Issue No. 4: Is the Tenant Entitled to Other Relief?
[35] The Tenant sought other relief in his Notice of Application which his counsel did not argue in any detail during this hearing. He sought:
- An order declaring that the term of the tenancy is ten (10) years;
- An order requiring the Landlord to provide an accounting of the amounts paid by the Tenant to the Landlord;
- An order requiring the Landlord to obtain an order from this Court prior to taking any steps to terminate the Lease with respect to the issues raised in these proceedings;
[36] I will briefly deal with each of those requests below.
[37] Regarding the length of the term of the tenancy, the tenant’s counsel conceded during the course of argument that there is no amendment to the Lease which was signed by both parties which extends the five-year term of the Lease.
[38] Regarding an accounting, it is clear that (1) the tenant can work out its own accounting of what it says is owing under the Lease and who owes it. It does not require the Landlord to perform an accounting for it; (2) whatever the accounting, the Tenant owes more to the Landlord than vice versa; and (3) the Tenant is judgment proof in any event. Thus there is no utility to ordering the accounting. If the Tenant wishes and believes that it has a viable cause of action, it can commence an action against the Landlord for alleged overpayment of rent.

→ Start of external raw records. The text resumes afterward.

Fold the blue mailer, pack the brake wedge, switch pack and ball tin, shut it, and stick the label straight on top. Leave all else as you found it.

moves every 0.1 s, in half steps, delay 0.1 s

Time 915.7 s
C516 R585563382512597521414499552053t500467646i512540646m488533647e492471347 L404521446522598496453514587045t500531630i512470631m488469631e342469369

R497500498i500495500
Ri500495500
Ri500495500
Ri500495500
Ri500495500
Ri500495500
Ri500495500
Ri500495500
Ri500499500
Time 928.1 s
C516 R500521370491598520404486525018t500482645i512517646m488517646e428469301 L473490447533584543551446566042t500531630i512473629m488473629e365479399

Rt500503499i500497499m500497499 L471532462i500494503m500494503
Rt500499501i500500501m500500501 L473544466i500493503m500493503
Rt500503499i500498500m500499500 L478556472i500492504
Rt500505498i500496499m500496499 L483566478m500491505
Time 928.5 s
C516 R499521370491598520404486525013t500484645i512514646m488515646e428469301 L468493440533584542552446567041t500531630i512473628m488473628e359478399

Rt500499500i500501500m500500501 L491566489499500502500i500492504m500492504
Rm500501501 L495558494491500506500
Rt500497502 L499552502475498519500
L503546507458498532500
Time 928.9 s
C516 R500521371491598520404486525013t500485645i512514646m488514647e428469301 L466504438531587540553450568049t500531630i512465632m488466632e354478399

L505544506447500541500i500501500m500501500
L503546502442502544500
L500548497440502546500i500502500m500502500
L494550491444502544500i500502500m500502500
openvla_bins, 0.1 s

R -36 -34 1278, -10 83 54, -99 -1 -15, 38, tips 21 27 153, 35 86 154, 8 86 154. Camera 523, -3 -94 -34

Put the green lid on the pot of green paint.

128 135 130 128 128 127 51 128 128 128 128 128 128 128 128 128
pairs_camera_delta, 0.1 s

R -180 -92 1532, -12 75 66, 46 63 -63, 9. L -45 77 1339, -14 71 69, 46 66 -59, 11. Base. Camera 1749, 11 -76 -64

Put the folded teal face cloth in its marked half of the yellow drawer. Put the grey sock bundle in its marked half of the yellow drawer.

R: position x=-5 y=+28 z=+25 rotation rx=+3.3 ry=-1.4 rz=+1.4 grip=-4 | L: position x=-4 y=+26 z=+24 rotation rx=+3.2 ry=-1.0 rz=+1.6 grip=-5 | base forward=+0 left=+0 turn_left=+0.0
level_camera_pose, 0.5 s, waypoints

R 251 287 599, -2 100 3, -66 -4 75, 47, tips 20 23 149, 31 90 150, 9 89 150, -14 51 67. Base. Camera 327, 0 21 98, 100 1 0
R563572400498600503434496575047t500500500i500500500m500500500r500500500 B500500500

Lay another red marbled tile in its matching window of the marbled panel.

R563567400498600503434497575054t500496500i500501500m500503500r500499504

[39] Regarding an order requiring leave to take any further steps to terminate the Lease, in light of my findings above, that request is moot.
Conclusion
[40] For the reasons set out above, I dismiss this application.
Costs
[41] The Landlord was completely successful in this proceeding. If it seeks its costs of this application, it shall submit its costs submission of up to three pages, double-spaced, one-inch margins, plus bill of costs/costs outline and any offers to settle within seven days. The Tenant may respond in kind within a further seven days. No reply unless I request it. If I do not receive costs submissions upon the timeline set out above, I will assume that the costs issue is resolved and make no order.